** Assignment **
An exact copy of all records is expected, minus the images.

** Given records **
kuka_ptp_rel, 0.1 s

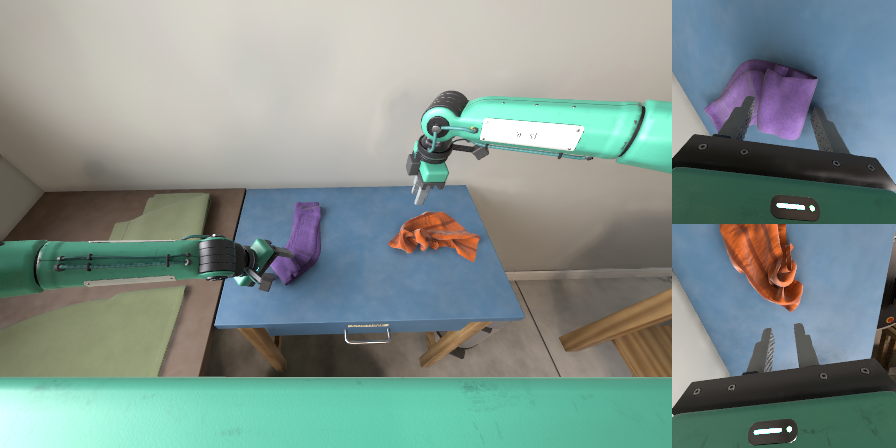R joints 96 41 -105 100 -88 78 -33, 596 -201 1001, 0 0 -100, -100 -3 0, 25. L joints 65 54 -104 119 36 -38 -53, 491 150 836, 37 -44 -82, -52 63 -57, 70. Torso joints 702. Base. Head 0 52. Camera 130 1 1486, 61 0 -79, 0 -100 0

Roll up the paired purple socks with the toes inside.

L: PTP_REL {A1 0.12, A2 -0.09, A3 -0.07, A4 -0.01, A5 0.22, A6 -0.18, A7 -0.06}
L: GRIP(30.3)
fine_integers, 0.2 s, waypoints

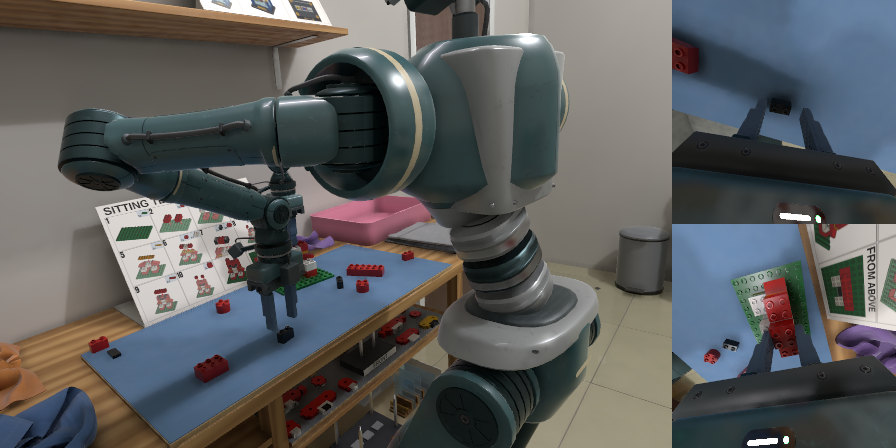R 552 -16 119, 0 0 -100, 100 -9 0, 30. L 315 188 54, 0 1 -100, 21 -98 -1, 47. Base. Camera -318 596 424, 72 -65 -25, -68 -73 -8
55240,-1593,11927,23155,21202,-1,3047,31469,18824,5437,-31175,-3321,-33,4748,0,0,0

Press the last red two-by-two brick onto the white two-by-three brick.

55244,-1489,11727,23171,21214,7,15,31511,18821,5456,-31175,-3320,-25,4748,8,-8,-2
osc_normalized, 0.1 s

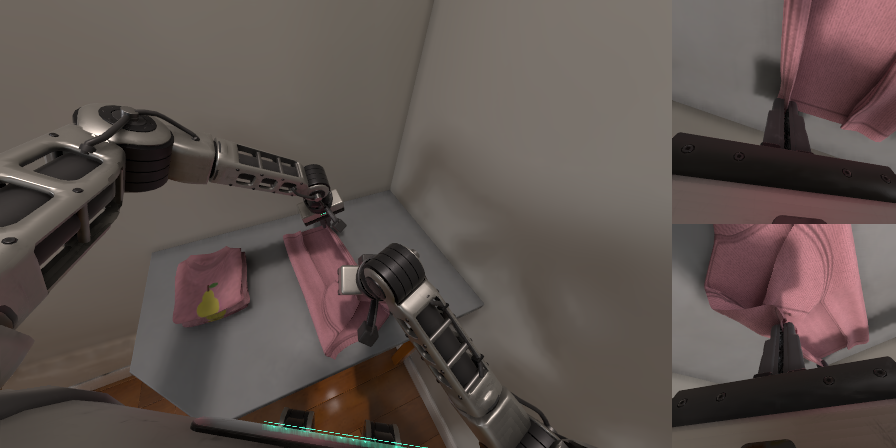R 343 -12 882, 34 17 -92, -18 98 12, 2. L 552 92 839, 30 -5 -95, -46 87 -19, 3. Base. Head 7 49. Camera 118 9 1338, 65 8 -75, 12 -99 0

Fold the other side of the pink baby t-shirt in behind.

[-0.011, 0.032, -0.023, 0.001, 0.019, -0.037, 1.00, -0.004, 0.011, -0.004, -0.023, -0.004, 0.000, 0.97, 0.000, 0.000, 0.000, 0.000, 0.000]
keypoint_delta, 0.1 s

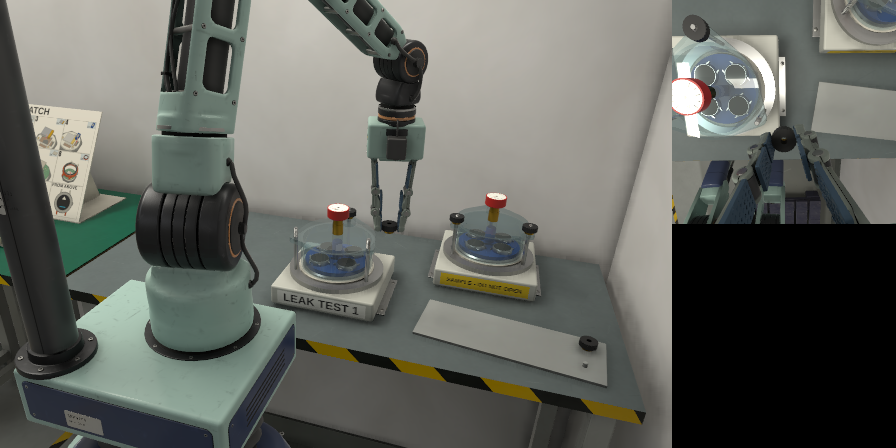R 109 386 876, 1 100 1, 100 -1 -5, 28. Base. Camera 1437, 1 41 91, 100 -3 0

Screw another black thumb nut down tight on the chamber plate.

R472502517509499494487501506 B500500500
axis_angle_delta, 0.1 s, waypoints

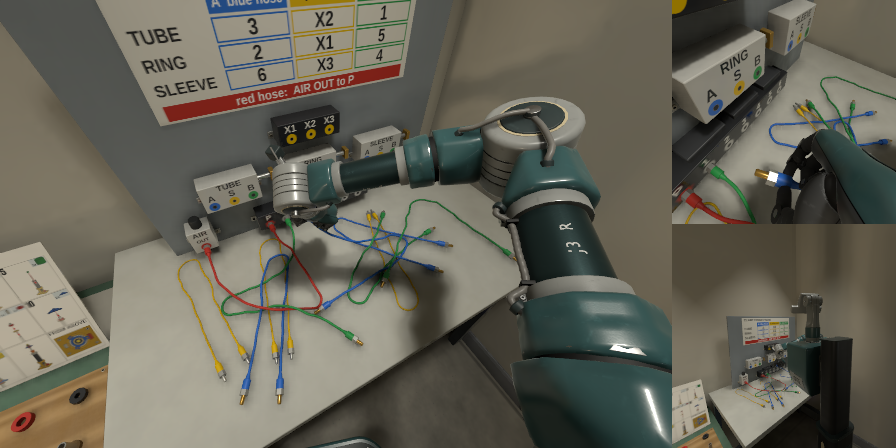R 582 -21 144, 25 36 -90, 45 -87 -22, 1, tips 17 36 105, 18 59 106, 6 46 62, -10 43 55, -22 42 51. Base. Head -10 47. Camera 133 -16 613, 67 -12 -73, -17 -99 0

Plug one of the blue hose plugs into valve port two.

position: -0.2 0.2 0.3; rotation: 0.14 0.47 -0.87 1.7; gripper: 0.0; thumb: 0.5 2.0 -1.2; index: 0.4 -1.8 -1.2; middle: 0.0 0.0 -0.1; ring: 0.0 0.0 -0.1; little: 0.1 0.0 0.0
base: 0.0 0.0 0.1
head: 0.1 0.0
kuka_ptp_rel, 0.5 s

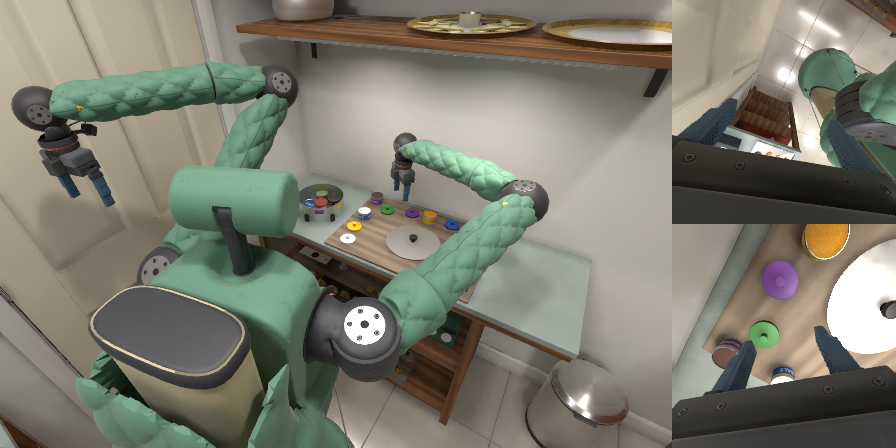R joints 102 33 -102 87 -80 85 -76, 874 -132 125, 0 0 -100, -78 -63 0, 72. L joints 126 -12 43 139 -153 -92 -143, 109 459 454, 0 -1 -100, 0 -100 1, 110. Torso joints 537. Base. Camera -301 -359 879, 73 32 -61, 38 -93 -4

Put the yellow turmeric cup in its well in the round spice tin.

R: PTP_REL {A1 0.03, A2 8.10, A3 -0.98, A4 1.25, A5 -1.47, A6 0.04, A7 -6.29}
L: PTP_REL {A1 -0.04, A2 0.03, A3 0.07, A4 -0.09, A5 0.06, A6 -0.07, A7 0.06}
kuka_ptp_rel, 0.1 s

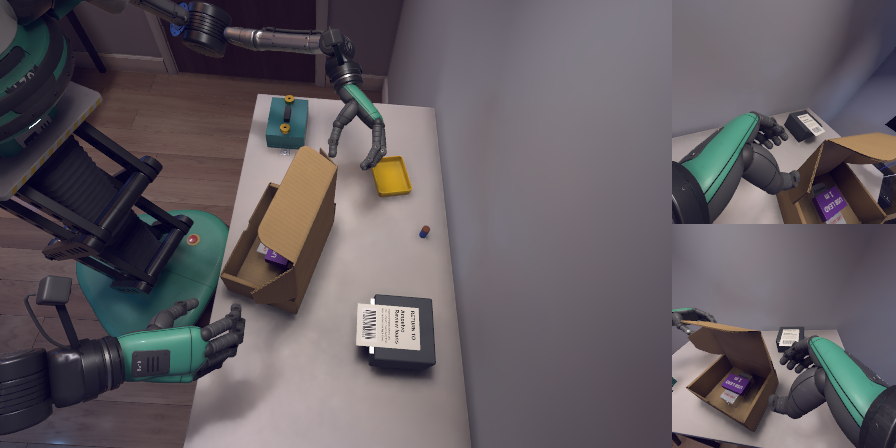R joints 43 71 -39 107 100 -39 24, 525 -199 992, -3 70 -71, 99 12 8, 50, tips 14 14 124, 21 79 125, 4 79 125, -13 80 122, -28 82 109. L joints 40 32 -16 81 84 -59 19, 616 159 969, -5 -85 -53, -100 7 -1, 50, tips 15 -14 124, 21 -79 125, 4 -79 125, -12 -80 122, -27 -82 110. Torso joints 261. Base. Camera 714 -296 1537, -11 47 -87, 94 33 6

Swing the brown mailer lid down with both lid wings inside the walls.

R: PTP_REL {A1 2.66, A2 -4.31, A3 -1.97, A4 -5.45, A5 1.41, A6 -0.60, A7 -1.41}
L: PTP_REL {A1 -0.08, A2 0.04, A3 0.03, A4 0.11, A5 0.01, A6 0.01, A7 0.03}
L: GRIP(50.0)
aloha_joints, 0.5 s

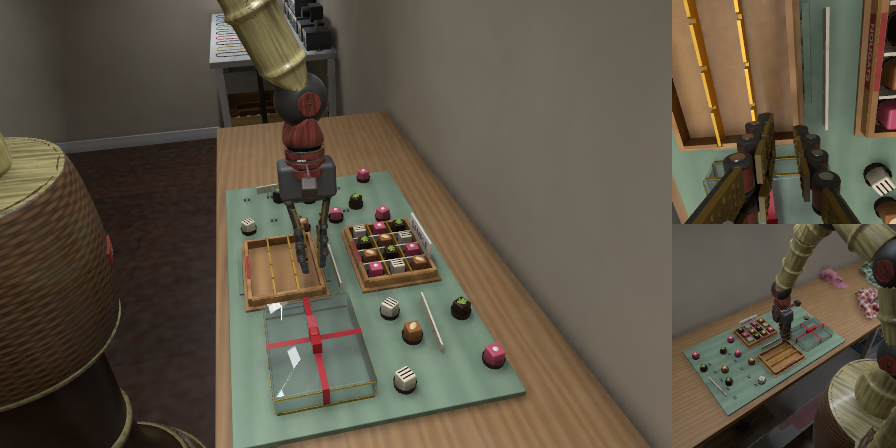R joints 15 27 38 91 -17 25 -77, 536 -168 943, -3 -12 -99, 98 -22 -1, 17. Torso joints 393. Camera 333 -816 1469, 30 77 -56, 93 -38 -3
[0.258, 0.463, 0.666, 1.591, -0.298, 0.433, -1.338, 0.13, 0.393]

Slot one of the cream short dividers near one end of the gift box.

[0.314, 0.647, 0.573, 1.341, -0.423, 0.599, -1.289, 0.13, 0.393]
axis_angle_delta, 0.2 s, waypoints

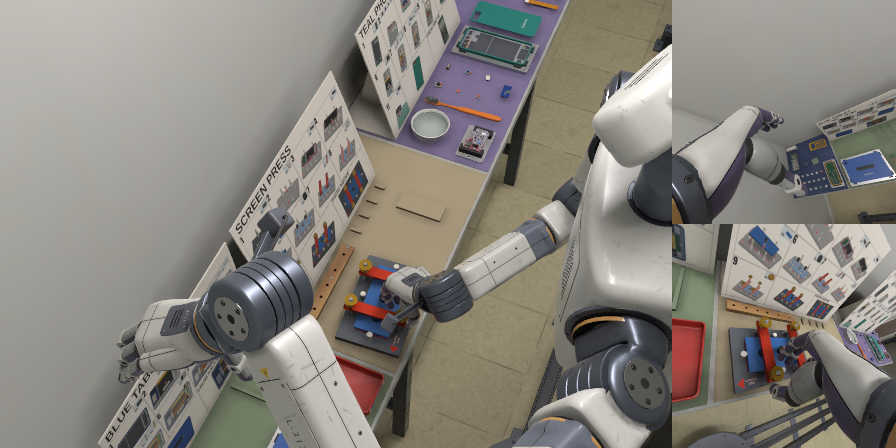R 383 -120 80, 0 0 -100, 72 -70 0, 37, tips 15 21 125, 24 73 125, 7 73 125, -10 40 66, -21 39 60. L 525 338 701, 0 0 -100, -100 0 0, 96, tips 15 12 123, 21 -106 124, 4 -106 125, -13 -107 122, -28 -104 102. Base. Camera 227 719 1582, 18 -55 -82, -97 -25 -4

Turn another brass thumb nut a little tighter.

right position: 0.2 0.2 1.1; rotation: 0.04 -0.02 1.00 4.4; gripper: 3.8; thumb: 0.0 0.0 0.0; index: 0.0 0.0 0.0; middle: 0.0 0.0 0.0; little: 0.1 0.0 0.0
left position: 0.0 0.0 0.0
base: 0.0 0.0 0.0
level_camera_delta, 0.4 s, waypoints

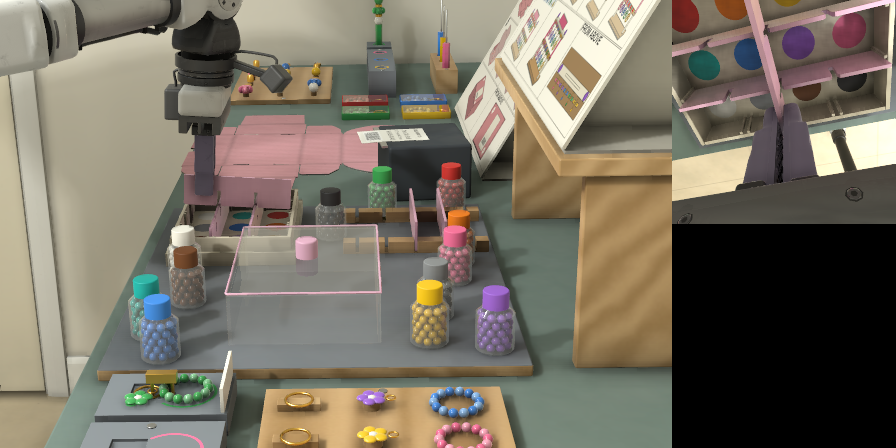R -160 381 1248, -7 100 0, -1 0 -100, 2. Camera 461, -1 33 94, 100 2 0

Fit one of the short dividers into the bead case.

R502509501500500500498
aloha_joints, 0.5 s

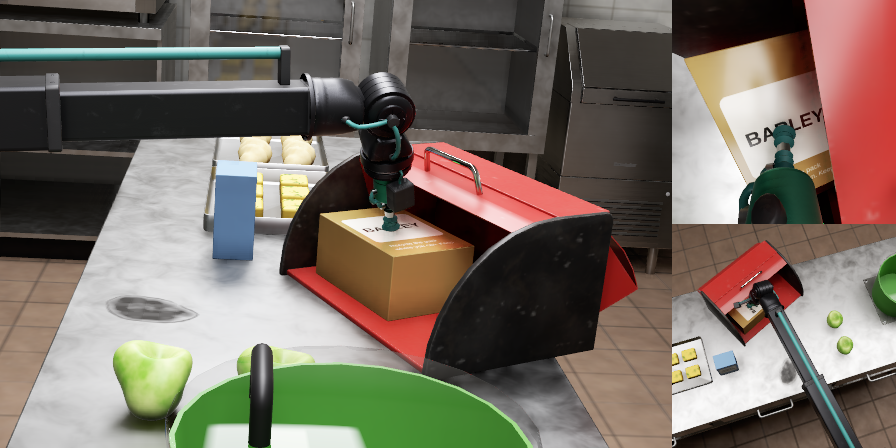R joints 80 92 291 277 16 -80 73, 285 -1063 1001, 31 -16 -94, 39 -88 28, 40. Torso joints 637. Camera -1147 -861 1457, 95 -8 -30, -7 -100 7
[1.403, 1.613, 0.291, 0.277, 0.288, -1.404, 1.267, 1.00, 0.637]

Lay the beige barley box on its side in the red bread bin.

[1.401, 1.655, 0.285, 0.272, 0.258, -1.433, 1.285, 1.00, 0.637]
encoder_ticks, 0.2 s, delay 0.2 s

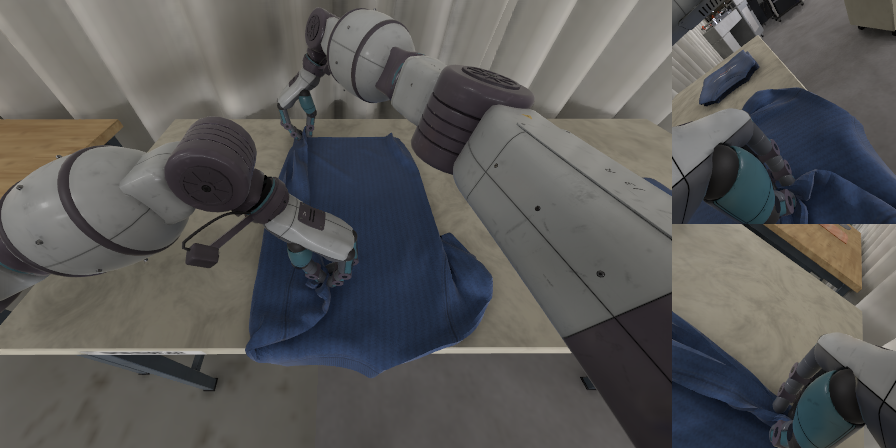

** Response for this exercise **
kuka_ptp_rel, 0.1 s

R joints 96 41 -105 100 -88 78 -33, 596 -201 1001, 0 0 -100, -100 -3 0, 25. L joints 65 54 -104 119 36 -38 -53, 491 150 836, 37 -44 -82, -52 63 -57, 70. Torso joints 702. Base. Head 0 52. Camera 130 1 1486, 61 0 -79, 0 -100 0

Roll up the paired purple socks with the toes inside.

L: PTP_REL {A1 0.12, A2 -0.09, A3 -0.07, A4 -0.01, A5 0.22, A6 -0.18, A7 -0.06}
L: GRIP(30.3)
fine_integers, 0.2 s, waypoints

R 552 -16 119, 0 0 -100, 100 -9 0, 30. L 315 188 54, 0 1 -100, 21 -98 -1, 47. Base. Camera -318 596 424, 72 -65 -25, -68 -73 -8
55240,-1593,11927,23155,21202,-1,3047,31469,18824,5437,-31175,-3321,-33,4748,0,0,0

Press the last red two-by-two brick onto the white two-by-three brick.

55244,-1489,11727,23171,21214,7,15,31511,18821,5456,-31175,-3320,-25,4748,8,-8,-2
osc_normalized, 0.1 s

R 343 -12 882, 34 17 -92, -18 98 12, 2. L 552 92 839, 30 -5 -95, -46 87 -19, 3. Base. Head 7 49. Camera 118 9 1338, 65 8 -75, 12 -99 0

Fold the other side of the pink baby t-shirt in behind.

[-0.011, 0.032, -0.023, 0.001, 0.019, -0.037, 1.00, -0.004, 0.011, -0.004, -0.023, -0.004, 0.000, 0.97, 0.000, 0.000, 0.000, 0.000, 0.000]
keypoint_delta, 0.1 s

R 109 386 876, 1 100 1, 100 -1 -5, 28. Base. Camera 1437, 1 41 91, 100 -3 0

Screw another black thumb nut down tight on the chamber plate.

R472502517509499494487501506 B500500500
axis_angle_delta, 0.1 s, waypoints

R 582 -21 144, 25 36 -90, 45 -87 -22, 1, tips 17 36 105, 18 59 106, 6 46 62, -10 43 55, -22 42 51. Base. Head -10 47. Camera 133 -16 613, 67 -12 -73, -17 -99 0

Plug one of the blue hose plugs into valve port two.

position: -0.2 0.2 0.3; rotation: 0.14 0.47 -0.87 1.7; gripper: 0.0; thumb: 0.5 2.0 -1.2; index: 0.4 -1.8 -1.2; middle: 0.0 0.0 -0.1; ring: 0.0 0.0 -0.1; little: 0.1 0.0 0.0
base: 0.0 0.0 0.1
head: 0.1 0.0
kuka_ptp_rel, 0.5 s

R joints 102 33 -102 87 -80 85 -76, 874 -132 125, 0 0 -100, -78 -63 0, 72. L joints 126 -12 43 139 -153 -92 -143, 109 459 454, 0 -1 -100, 0 -100 1, 110. Torso joints 537. Base. Camera -301 -359 879, 73 32 -61, 38 -93 -4

Put the yellow turmeric cup in its well in the round spice tin.

R: PTP_REL {A1 0.03, A2 8.10, A3 -0.98, A4 1.25, A5 -1.47, A6 0.04, A7 -6.29}
L: PTP_REL {A1 -0.04, A2 0.03, A3 0.07, A4 -0.09, A5 0.06, A6 -0.07, A7 0.06}
kuka_ptp_rel, 0.1 s

R joints 43 71 -39 107 100 -39 24, 525 -199 992, -3 70 -71, 99 12 8, 50, tips 14 14 124, 21 79 125, 4 79 125, -13 80 122, -28 82 109. L joints 40 32 -16 81 84 -59 19, 616 159 969, -5 -85 -53, -100 7 -1, 50, tips 15 -14 124, 21 -79 125, 4 -79 125, -12 -80 122, -27 -82 110. Torso joints 261. Base. Camera 714 -296 1537, -11 47 -87, 94 33 6

Swing the brown mailer lid down with both lid wings inside the walls.

R: PTP_REL {A1 2.66, A2 -4.31, A3 -1.97, A4 -5.45, A5 1.41, A6 -0.60, A7 -1.41}
L: PTP_REL {A1 -0.08, A2 0.04, A3 0.03, A4 0.11, A5 0.01, A6 0.01, A7 0.03}
L: GRIP(50.0)
aloha_joints, 0.5 s

R joints 15 27 38 91 -17 25 -77, 536 -168 943, -3 -12 -99, 98 -22 -1, 17. Torso joints 393. Camera 333 -816 1469, 30 77 -56, 93 -38 -3
[0.258, 0.463, 0.666, 1.591, -0.298, 0.433, -1.338, 0.13, 0.393]

Slot one of the cream short dividers near one end of the gift box.

[0.314, 0.647, 0.573, 1.341, -0.423, 0.599, -1.289, 0.13, 0.393]
axis_angle_delta, 0.2 s, waypoints

R 383 -120 80, 0 0 -100, 72 -70 0, 37, tips 15 21 125, 24 73 125, 7 73 125, -10 40 66, -21 39 60. L 525 338 701, 0 0 -100, -100 0 0, 96, tips 15 12 123, 21 -106 124, 4 -106 125, -13 -107 122, -28 -104 102. Base. Camera 227 719 1582, 18 -55 -82, -97 -25 -4

Turn another brass thumb nut a little tighter.

right position: 0.2 0.2 1.1; rotation: 0.04 -0.02 1.00 4.4; gripper: 3.8; thumb: 0.0 0.0 0.0; index: 0.0 0.0 0.0; middle: 0.0 0.0 0.0; little: 0.1 0.0 0.0
left position: 0.0 0.0 0.0
base: 0.0 0.0 0.0
level_camera_delta, 0.4 s, waypoints

R -160 381 1248, -7 100 0, -1 0 -100, 2. Camera 461, -1 33 94, 100 2 0

Fit one of the short dividers into the bead case.

R502509501500500500498
aloha_joints, 0.5 s

R joints 80 92 291 277 16 -80 73, 285 -1063 1001, 31 -16 -94, 39 -88 28, 40. Torso joints 637. Camera -1147 -861 1457, 95 -8 -30, -7 -100 7
[1.403, 1.613, 0.291, 0.277, 0.288, -1.404, 1.267, 1.00, 0.637]

Lay the beige barley box on its side in the red bread bin.

[1.401, 1.655, 0.285, 0.272, 0.258, -1.433, 1.285, 1.00, 0.637]
encoder_ticks, 0.2 s, delay 0.2 s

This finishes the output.